More and more Tasmanians are choosing to stop their cats from roaming by keeping them within the house and yard.
A 2016 Tasmanian survey by the Tasmanian Conservation Trust was completed by 1580 people. Of the 1000 cat owners, 48% said they contain their cat/s all the time; 34% said they contain their cats at night only; and only 19% said they never contained their cats. The survey also found that 62% of all respondents supported compulsory 24hr containment of cats to the owner’s property, 23% did not support compulsory containment and 15% were unsure.

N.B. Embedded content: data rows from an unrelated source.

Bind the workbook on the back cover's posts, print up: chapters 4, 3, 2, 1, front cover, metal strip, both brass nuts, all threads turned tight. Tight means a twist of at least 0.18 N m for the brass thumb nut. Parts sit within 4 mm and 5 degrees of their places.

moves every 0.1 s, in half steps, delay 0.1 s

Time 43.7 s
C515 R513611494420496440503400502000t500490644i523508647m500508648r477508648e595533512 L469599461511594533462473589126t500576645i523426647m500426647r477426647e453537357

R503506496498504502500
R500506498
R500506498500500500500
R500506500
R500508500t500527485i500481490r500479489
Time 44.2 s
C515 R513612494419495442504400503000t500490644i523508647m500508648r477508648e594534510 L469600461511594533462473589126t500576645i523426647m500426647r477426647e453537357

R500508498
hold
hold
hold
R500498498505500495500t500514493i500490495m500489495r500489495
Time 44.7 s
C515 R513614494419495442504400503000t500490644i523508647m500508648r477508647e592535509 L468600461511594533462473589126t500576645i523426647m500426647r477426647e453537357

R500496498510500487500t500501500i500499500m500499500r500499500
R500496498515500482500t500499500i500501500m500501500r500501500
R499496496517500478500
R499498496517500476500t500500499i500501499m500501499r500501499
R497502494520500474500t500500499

A 2018 Tasmanian survey by TassieCat was completed by 344 people. Of the 148 cat owners, 42% said they contain their cat/s all the time; 35% said they contain their cats at night only and only 23% said they never contained their cats. The survey also found that 78% of all respondents supported compulsory 24hr containment of cats to the owner’s property and 47% said roaming cats were a nuisance in their area.
Interestingly, research indicates that the views and behaviours of family, friends, work colleagues and neighbours influence cat-owners’ intentions and behaviours. So don’t underestimate your power when you role model responsible pet cat ownership, or take time to offer support and share your experience. This may well be the greatest contribution you can make in your community on this issue.